When she eventually stopped crying, he pushed a box of tissues across the table toward her and said, “Okay. Let’s start at the beginning.”

EPILOGUE

Abigail received the email on Friday afternoon, but didn’t open it until Sunday, after she’d brought her laptop onto her back patio. It was a beautiful late April morning, one of those rare warm spring days in Massachusetts. All the remnants of that winter’s numerous snowstorms were gone, and crocuses and daffodils had just started to appear. The email was from the wedding photographer.

Dear Abigail, I didn’t know if I should send you these pictures, but then I figured that that was your decision, and not mine. I was very sorry to hear about what happened after the wedding. I hope you are doing as well as can be. For what it’s worth, it was great getting to know you and your family and friends a little bit over that weekend in October. The attached link will allow you to look at all of the photographs (almost 500!), if you choose. If you do end up wanting higher res versions of any of these, please let me know. But other than that, no need to respond. All the best and take care, Natalie Ramirez She remembered the photographer, a woman so tiny that eventually you almost didn’t see her, wending her way around the various wedding events with a camera that looked enormous in her hands.

Abigail wondered what Natalie had thought when she first heard about the events on Heart Pond Island. The initial news reports had been somewhat vague. “Police Investigating Multiple Suspicious Deaths on Honeymoon Island.” Then, later, “Inside the Alleged ‘Cult’ That Punished Wives for Infidelities.” At that point it was a federal case, and the story had broken nationally, leading to a deluge of reporters descending on Boxgrove, where Abigail was now living. She hadn’t returned to New York City after what had happened on the island. She’d returned home, sleeping in her mother’s bed for a while, then in her childhood bedroom. A month earlier she’d moved half a block away to a small rental house, already furnished. Her parents thought it was silly for her to get her own place, but her own place made her feel she was moving in the right direction.

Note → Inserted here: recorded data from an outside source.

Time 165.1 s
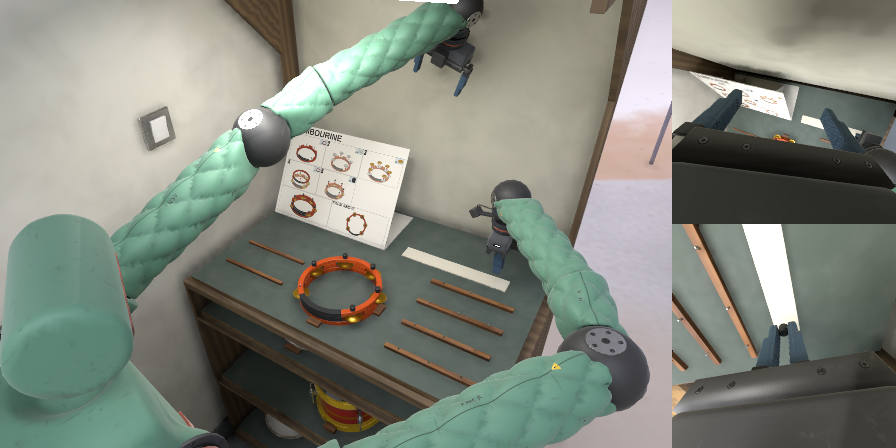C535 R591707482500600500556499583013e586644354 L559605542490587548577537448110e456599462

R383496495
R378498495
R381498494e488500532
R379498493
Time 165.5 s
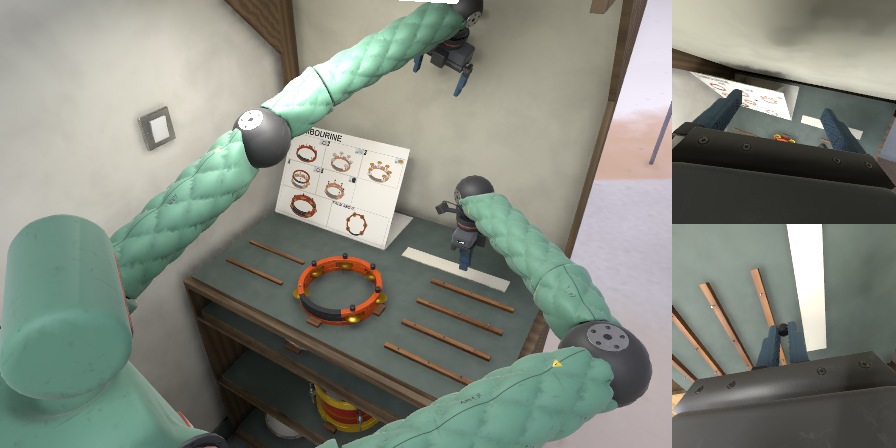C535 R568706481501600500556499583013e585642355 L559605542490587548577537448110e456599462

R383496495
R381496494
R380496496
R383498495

It had been more than six months of talking. To her parents, to Zoe, to a succession of therapists. And, of course, constant interrogations, some under oath, with both federal agents and a slew of attorneys. In the midst of all this she’d somehow managed to work on her novel, about the twins in New York. She knew it was less than stellar but didn’t mind. Involving herself in that fictional world, no matter how dark that world was, was preferable to thinking about what had happened in her actual life.

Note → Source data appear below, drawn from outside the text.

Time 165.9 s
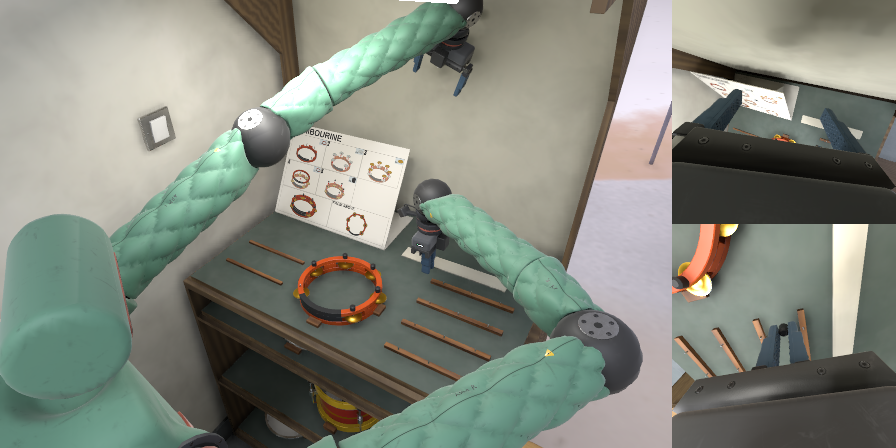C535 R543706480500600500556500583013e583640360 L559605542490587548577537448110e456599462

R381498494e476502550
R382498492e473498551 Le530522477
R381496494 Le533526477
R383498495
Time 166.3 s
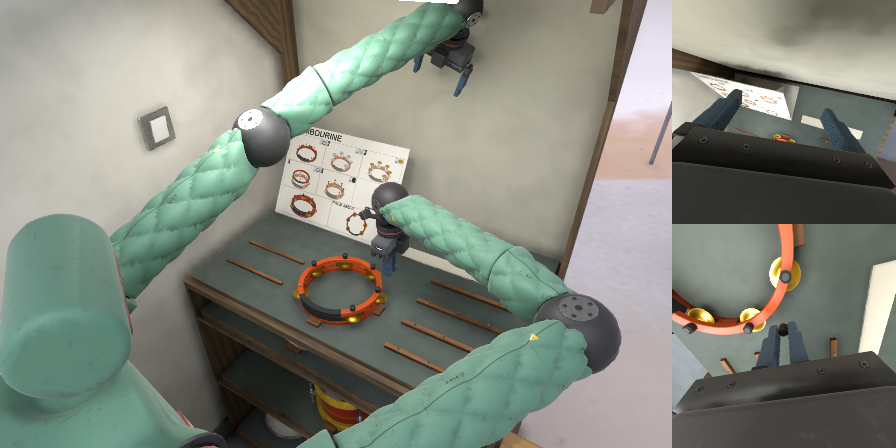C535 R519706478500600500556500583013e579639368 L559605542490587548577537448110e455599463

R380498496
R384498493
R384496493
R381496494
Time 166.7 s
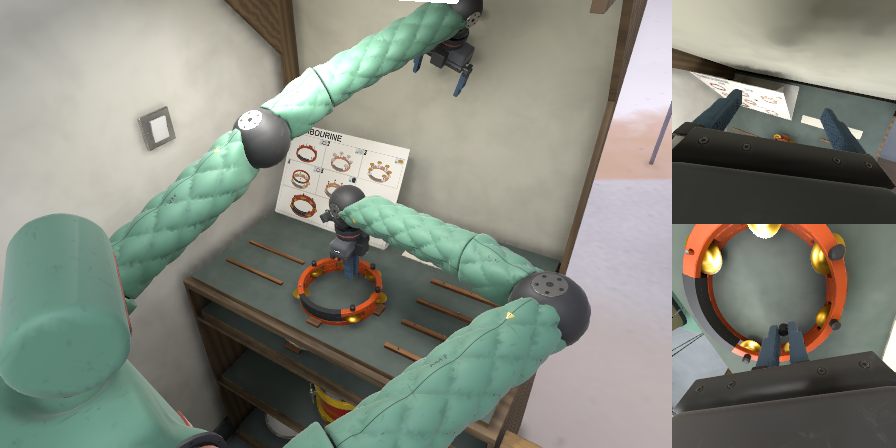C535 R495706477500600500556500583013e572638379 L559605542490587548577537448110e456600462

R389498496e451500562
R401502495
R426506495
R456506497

Two months earlier, Charles “Chip” Ramsay III had been arrested in Mexico, where he’d fled after his indictment. Eric Newman, last Abigail had heard, was cooperating with the federal investigation into what was now being called the Silvanus Cult, a small group of men with ties to other men’s rights groups, and with a history of testing their girlfriends and wives for fidelity. Some of the wealthier members, such as Bruce, were also partners in a limited liability corporation set up by Chip Ramsay called Silvanus Incorporated, named after the Roman god of the woods and of wild nature. That corporation had purchased Heart Pond Island and the defunct summer camps on it, as well as a similar island in the Puget Sound, the place where Bruce had gone for his bachelor weekend. Once the floodgates had been opened, a surprising number of current and ex-employees of both these places had stepped forward to give testimony, along with multiple women, all with stories about being elaborately punished for their transgressions. Chip Ramsay’s own wife had disappeared two years earlier, and that disappearance was now being treated as a potential homicide.

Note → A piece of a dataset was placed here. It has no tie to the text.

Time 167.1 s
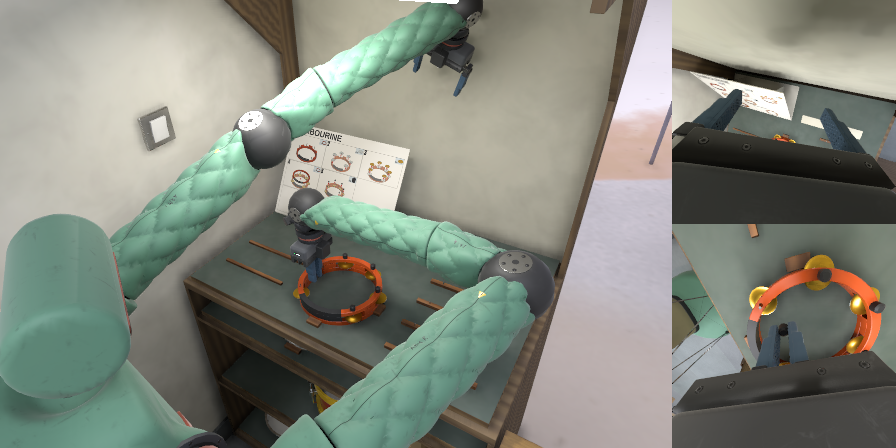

Mellie, whose full name was Melanie Nadeau, had turned herself in as a cooperating witness, claiming that she had been coerced against her will by Chip Ramsay to work on Heart Pond Island. Porter Conyers, the man from Bermuda who had once been involved with Jill Greenly, had somehow managed to entirely disappear. Jill’s husband, Alec Greenly, the producer, had committed suicide in his jail cell in February by hanging himself with a bathroom towel.